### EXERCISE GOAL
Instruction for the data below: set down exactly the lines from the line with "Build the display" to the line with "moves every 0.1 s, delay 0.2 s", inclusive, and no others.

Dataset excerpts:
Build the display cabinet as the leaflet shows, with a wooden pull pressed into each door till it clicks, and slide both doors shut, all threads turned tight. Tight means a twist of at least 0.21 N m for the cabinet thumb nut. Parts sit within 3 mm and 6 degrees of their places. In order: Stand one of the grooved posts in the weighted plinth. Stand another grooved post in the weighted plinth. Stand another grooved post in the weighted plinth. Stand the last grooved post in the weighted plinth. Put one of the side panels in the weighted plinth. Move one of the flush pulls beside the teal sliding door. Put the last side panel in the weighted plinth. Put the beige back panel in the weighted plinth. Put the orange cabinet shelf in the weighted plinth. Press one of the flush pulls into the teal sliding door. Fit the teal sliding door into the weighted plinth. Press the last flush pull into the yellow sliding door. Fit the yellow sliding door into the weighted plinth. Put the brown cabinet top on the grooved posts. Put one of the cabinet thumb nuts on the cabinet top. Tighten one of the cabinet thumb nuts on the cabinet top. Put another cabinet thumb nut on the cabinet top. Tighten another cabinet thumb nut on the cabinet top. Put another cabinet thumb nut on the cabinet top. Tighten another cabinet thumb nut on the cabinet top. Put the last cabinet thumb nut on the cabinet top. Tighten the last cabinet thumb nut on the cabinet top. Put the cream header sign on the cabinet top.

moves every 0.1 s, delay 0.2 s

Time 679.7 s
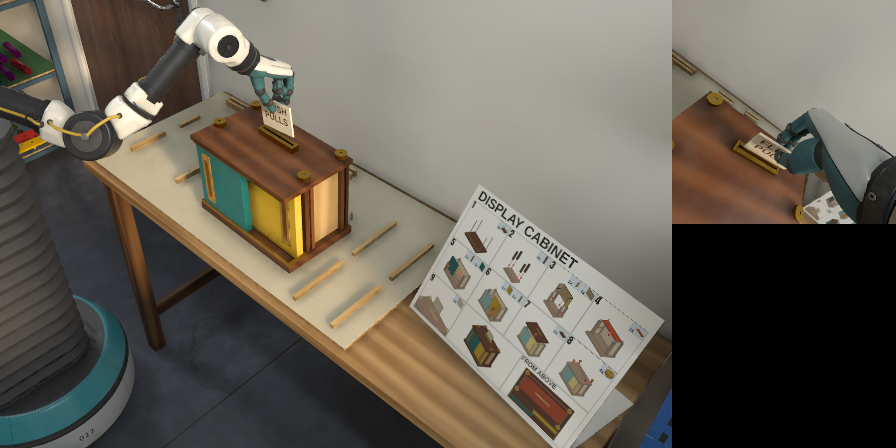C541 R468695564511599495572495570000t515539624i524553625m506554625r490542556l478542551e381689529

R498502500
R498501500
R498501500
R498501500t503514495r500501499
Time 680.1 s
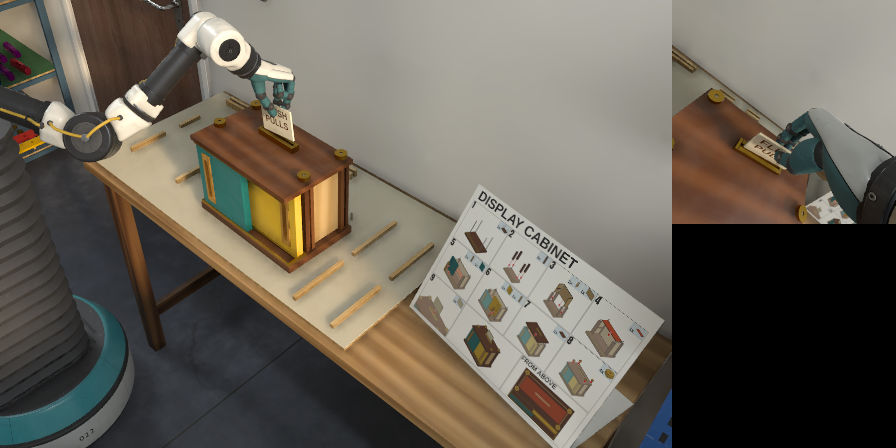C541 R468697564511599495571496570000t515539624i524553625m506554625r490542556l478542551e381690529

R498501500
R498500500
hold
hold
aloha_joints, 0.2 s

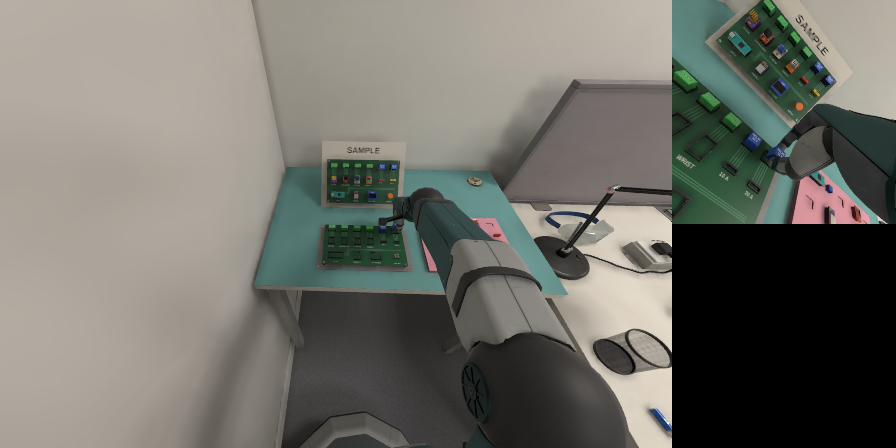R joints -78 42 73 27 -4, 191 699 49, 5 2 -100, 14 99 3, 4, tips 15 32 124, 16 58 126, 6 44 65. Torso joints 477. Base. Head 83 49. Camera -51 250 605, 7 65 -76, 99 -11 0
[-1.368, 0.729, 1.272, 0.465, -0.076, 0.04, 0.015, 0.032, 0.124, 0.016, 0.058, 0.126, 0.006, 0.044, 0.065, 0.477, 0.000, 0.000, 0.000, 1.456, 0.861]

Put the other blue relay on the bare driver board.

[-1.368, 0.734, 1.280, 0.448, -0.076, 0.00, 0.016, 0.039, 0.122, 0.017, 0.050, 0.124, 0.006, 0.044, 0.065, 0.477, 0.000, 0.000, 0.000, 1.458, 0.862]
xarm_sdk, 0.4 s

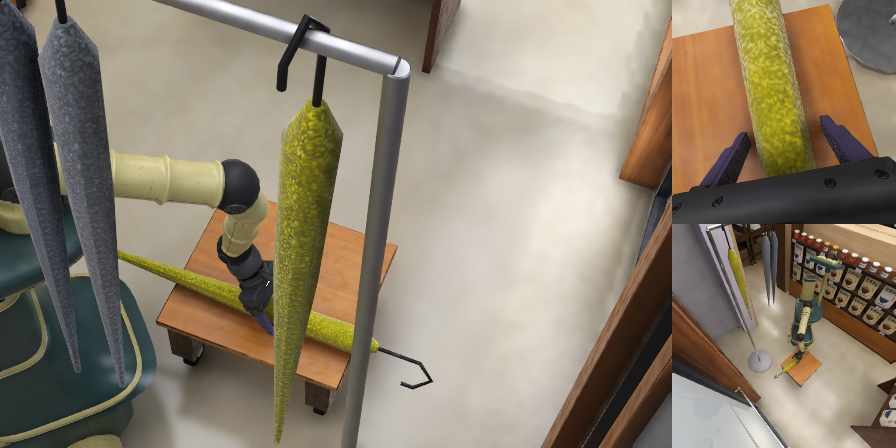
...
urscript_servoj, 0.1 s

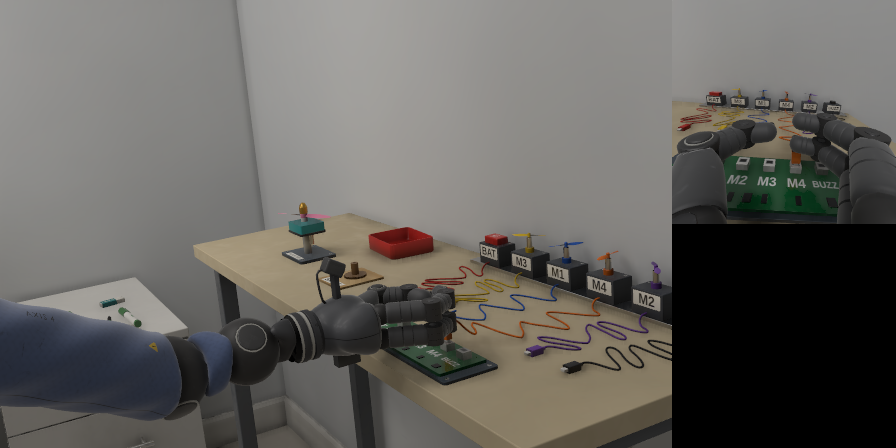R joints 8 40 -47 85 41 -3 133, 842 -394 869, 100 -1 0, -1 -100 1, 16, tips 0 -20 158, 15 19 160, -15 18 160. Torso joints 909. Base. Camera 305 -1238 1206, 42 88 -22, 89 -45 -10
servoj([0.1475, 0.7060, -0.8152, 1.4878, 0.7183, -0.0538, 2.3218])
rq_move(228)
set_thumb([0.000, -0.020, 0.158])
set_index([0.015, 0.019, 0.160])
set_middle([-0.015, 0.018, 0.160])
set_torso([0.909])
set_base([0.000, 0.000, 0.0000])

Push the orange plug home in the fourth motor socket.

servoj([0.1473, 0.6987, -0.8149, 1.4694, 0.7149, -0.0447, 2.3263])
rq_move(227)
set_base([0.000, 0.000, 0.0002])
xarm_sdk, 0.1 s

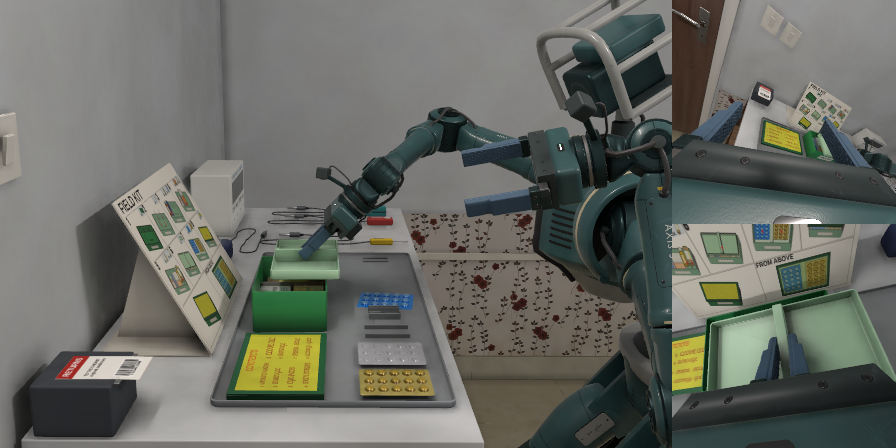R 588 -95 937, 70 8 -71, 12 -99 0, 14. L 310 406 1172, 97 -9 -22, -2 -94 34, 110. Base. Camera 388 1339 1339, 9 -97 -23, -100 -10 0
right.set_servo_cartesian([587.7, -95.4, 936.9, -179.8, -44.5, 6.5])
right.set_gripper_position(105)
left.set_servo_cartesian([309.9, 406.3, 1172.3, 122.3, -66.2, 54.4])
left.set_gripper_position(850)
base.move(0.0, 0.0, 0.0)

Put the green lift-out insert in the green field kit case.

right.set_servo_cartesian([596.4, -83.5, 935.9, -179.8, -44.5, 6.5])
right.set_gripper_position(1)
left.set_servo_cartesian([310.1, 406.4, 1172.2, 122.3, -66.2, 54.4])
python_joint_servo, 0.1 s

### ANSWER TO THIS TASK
Build the display cabinet as the leaflet shows, with a wooden pull pressed into each door till it clicks, and slide both doors shut, all threads turned tight. Tight means a twist of at least 0.21 N m for the cabinet thumb nut. Parts sit within 3 mm and 6 degrees of their places. In order: Stand one of the grooved posts in the weighted plinth. Stand another grooved post in the weighted plinth. Stand another grooved post in the weighted plinth. Stand the last grooved post in the weighted plinth. Put one of the side panels in the weighted plinth. Move one of the flush pulls beside the teal sliding door. Put the last side panel in the weighted plinth. Put the beige back panel in the weighted plinth. Put the orange cabinet shelf in the weighted plinth. Press one of the flush pulls into the teal sliding door. Fit the teal sliding door into the weighted plinth. Press the last flush pull into the yellow sliding door. Fit the yellow sliding door into the weighted plinth. Put the brown cabinet top on the grooved posts. Put one of the cabinet thumb nuts on the cabinet top. Tighten one of the cabinet thumb nuts on the cabinet top. Put another cabinet thumb nut on the cabinet top. Tighten another cabinet thumb nut on the cabinet top. Put another cabinet thumb nut on the cabinet top. Tighten another cabinet thumb nut on the cabinet top. Put the last cabinet thumb nut on the cabinet top. Tighten the last cabinet thumb nut on the cabinet top. Put the cream header sign on the cabinet top.

moves every 0.1 s, delay 0.2 s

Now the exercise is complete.